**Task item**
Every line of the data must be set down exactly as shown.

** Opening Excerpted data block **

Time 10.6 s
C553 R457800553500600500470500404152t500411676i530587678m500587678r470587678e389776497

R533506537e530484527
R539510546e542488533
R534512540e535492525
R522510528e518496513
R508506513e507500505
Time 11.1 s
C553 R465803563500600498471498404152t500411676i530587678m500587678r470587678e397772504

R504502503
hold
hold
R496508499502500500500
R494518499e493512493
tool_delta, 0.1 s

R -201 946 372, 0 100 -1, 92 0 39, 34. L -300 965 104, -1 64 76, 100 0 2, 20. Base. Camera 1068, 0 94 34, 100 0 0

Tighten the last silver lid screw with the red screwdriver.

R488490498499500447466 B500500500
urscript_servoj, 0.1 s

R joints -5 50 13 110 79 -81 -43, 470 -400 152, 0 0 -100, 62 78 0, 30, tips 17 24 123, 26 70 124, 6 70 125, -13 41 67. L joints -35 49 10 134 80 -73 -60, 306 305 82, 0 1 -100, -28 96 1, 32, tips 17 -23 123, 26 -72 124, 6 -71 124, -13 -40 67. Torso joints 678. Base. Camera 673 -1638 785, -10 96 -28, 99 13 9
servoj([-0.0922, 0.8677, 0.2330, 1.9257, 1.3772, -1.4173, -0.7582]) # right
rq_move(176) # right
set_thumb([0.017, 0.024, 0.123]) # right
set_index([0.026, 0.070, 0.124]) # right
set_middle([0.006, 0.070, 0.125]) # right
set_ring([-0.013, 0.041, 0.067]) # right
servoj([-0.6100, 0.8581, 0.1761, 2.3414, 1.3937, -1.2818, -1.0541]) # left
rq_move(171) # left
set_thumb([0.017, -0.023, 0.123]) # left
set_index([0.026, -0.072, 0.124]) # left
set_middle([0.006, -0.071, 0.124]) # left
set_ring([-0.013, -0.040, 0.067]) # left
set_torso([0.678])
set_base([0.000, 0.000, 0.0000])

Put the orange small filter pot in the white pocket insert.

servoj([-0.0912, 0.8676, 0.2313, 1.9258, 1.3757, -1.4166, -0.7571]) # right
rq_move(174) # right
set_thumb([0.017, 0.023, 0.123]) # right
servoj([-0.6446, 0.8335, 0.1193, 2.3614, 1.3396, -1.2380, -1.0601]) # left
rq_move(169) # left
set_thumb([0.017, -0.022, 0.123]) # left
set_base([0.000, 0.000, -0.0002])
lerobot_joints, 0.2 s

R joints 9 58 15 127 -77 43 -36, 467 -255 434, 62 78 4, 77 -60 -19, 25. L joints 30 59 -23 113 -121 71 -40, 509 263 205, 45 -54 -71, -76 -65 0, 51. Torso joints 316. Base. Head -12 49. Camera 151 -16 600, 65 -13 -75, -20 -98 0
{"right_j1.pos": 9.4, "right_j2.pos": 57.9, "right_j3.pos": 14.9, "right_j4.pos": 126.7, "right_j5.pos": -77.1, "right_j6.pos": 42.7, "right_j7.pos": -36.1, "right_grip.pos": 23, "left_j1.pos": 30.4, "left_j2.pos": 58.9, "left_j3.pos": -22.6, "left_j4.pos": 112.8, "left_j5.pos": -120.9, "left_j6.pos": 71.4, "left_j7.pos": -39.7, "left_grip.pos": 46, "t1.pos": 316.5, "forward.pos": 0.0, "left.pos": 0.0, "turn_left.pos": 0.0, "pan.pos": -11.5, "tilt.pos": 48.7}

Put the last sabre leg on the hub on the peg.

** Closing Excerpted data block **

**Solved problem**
Time 10.6 s
C553 R457800553500600500470500404152t500411676i530587678m500587678r470587678e389776497

R533506537e530484527
R539510546e542488533
R534512540e535492525
R522510528e518496513
R508506513e507500505
Time 11.1 s
C553 R465803563500600498471498404152t500411676i530587678m500587678r470587678e397772504

R504502503
hold
hold
R496508499502500500500
R494518499e493512493
tool_delta, 0.1 s

R -201 946 372, 0 100 -1, 92 0 39, 34. L -300 965 104, -1 64 76, 100 0 2, 20. Base. Camera 1068, 0 94 34, 100 0 0

Tighten the last silver lid screw with the red screwdriver.

R488490498499500447466 B500500500
urscript_servoj, 0.1 s

R joints -5 50 13 110 79 -81 -43, 470 -400 152, 0 0 -100, 62 78 0, 30, tips 17 24 123, 26 70 124, 6 70 125, -13 41 67. L joints -35 49 10 134 80 -73 -60, 306 305 82, 0 1 -100, -28 96 1, 32, tips 17 -23 123, 26 -72 124, 6 -71 124, -13 -40 67. Torso joints 678. Base. Camera 673 -1638 785, -10 96 -28, 99 13 9
servoj([-0.0922, 0.8677, 0.2330, 1.9257, 1.3772, -1.4173, -0.7582]) # right
rq_move(176) # right
set_thumb([0.017, 0.024, 0.123]) # right
set_index([0.026, 0.070, 0.124]) # right
set_middle([0.006, 0.070, 0.125]) # right
set_ring([-0.013, 0.041, 0.067]) # right
servoj([-0.6100, 0.8581, 0.1761, 2.3414, 1.3937, -1.2818, -1.0541]) # left
rq_move(171) # left
set_thumb([0.017, -0.023, 0.123]) # left
set_index([0.026, -0.072, 0.124]) # left
set_middle([0.006, -0.071, 0.124]) # left
set_ring([-0.013, -0.040, 0.067]) # left
set_torso([0.678])
set_base([0.000, 0.000, 0.0000])

Put the orange small filter pot in the white pocket insert.

servoj([-0.0912, 0.8676, 0.2313, 1.9258, 1.3757, -1.4166, -0.7571]) # right
rq_move(174) # right
set_thumb([0.017, 0.023, 0.123]) # right
servoj([-0.6446, 0.8335, 0.1193, 2.3614, 1.3396, -1.2380, -1.0601]) # left
rq_move(169) # left
set_thumb([0.017, -0.022, 0.123]) # left
set_base([0.000, 0.000, -0.0002])
lerobot_joints, 0.2 s

R joints 9 58 15 127 -77 43 -36, 467 -255 434, 62 78 4, 77 -60 -19, 25. L joints 30 59 -23 113 -121 71 -40, 509 263 205, 45 -54 -71, -76 -65 0, 51. Torso joints 316. Base. Head -12 49. Camera 151 -16 600, 65 -13 -75, -20 -98 0
{"right_j1.pos": 9.4, "right_j2.pos": 57.9, "right_j3.pos": 14.9, "right_j4.pos": 126.7, "right_j5.pos": -77.1, "right_j6.pos": 42.7, "right_j7.pos": -36.1, "right_grip.pos": 23, "left_j1.pos": 30.4, "left_j2.pos": 58.9, "left_j3.pos": -22.6, "left_j4.pos": 112.8, "left_j5.pos": -120.9, "left_j6.pos": 71.4, "left_j7.pos": -39.7, "left_grip.pos": 46, "t1.pos": 316.5, "forward.pos": 0.0, "left.pos": 0.0, "turn_left.pos": 0.0, "pan.pos": -11.5, "tilt.pos": 48.7}

Put the last sabre leg on the hub on the peg.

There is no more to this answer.